Agentic LLM systems have shown strong results in automated theorem proving for pure mathematics, but their effectiveness for program verification with formal specifications, implementations, and correctness proofs was not well characterized.

The authors evaluate Claude Code in an agentic proving framework on CLEVER, a Lean 4 benchmark for verifiable code generation. The pipeline covers four tasks: specification generation, specification isomorphism checking, implementation generation, and proof generation. Claude operates in a compiler-in-the-loop setting where it iteratively generates and refines proofs against the Lean type-checker.

Figure 1: Schematic overview of our experimental pipeline. The four generation and proof tasks are identified in yellow: Clever ’s original intended setup spans horizontally in red across the top row, while other pathways represent our custom variations of the setup. The dashed portion in the top-right corner is the preliminary experimentation setup of Appendix A .
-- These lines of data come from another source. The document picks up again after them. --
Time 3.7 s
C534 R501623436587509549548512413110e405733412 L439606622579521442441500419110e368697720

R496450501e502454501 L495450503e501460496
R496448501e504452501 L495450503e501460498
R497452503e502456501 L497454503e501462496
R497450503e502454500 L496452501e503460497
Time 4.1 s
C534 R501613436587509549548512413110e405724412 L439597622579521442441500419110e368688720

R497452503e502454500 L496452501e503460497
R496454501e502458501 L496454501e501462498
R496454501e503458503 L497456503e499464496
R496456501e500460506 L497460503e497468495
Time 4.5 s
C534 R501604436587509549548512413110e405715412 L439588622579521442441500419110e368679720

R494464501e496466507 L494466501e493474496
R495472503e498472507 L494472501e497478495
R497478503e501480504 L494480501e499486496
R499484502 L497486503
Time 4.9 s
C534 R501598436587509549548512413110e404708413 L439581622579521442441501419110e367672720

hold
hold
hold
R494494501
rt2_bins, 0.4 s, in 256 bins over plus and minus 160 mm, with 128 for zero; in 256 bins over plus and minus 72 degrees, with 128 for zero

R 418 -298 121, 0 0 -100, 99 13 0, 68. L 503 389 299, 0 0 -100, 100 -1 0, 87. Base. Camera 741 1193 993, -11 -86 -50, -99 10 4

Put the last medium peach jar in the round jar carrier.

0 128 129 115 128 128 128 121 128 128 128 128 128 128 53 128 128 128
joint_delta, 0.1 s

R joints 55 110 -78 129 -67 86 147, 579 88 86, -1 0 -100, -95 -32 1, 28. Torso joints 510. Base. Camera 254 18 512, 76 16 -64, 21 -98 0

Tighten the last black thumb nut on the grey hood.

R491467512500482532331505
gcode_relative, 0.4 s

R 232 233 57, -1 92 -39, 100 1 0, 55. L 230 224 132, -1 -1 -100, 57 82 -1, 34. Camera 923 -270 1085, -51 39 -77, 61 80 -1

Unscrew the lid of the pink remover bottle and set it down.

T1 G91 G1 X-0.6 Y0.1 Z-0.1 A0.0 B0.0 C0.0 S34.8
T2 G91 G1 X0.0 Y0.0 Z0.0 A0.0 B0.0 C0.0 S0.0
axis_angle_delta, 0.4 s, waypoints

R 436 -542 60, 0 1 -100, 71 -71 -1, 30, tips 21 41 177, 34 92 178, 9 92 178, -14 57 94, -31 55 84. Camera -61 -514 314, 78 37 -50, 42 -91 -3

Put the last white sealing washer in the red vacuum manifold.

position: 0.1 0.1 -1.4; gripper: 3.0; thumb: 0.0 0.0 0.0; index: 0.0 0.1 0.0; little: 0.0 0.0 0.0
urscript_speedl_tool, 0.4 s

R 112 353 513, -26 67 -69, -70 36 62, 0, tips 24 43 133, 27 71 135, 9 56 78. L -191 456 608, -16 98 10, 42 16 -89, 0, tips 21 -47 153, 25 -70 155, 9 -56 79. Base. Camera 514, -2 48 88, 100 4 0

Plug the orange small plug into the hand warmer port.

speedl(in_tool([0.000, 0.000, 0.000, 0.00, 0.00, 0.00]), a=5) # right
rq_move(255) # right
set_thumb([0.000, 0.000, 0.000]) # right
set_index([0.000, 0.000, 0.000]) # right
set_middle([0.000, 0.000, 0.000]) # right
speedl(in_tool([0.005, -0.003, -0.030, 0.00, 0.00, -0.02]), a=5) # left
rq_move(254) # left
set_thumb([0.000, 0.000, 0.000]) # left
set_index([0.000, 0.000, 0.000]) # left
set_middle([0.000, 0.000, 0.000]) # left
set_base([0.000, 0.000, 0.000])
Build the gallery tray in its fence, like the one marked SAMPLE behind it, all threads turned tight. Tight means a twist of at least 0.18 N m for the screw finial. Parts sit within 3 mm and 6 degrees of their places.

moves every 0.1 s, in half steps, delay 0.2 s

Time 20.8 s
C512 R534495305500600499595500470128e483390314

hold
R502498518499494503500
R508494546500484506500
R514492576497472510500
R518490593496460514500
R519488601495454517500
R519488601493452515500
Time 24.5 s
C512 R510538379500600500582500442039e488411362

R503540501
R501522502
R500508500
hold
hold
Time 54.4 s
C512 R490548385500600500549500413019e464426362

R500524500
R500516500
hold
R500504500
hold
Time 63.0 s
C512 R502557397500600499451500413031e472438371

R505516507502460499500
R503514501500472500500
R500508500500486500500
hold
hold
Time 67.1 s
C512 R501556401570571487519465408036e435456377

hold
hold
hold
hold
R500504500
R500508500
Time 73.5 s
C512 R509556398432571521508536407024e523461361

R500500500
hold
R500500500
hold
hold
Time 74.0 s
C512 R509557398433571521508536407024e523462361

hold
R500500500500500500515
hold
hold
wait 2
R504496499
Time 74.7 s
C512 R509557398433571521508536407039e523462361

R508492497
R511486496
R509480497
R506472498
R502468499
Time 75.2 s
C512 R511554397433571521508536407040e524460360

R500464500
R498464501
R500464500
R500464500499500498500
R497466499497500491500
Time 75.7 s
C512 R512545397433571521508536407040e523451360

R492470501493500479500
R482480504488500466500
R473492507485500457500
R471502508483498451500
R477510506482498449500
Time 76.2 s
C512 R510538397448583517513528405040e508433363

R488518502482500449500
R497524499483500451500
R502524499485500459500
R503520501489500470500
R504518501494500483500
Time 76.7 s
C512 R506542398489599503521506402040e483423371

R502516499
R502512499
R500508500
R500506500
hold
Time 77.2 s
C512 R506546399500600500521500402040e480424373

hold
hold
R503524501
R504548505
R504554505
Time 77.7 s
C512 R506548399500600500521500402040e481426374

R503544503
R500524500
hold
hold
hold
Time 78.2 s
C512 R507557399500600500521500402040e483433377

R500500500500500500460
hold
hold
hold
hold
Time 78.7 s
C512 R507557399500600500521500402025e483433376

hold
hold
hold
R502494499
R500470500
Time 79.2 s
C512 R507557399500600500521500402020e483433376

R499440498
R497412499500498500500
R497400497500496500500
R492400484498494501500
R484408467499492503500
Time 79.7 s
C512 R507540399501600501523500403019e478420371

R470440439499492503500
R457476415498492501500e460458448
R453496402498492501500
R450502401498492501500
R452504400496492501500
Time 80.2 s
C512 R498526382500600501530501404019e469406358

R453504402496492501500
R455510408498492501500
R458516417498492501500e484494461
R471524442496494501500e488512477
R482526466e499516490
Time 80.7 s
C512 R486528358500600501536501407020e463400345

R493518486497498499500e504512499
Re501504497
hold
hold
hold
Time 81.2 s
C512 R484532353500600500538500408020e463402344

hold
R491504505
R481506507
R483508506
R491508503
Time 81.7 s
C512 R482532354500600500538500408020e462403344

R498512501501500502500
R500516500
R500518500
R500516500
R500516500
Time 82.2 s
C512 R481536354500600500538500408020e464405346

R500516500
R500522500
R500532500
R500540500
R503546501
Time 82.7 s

Claude generates valid specifications for 98.8% of problems (81.3% also pass isomorphism scoring on the correct benchmark portion), certifies implementations against correct ground-truth specifications for 87.5% of problems, and achieves 98.1% end-to-end success on entries with self-consistent premises. The work also identifies numerous bugs in the benchmark itself.

Figure 4: Overview of prover performance on the Clever and Verina benchmarks. Solid bars indicate the number of tests solved on the verified-correct portions of each dataset, while the patterned bar segments above show additional solved instances obtained after correcting erroneous benchmark entries. Numbers annotated with a ‘+’ denote the corresponding count of these additional solves.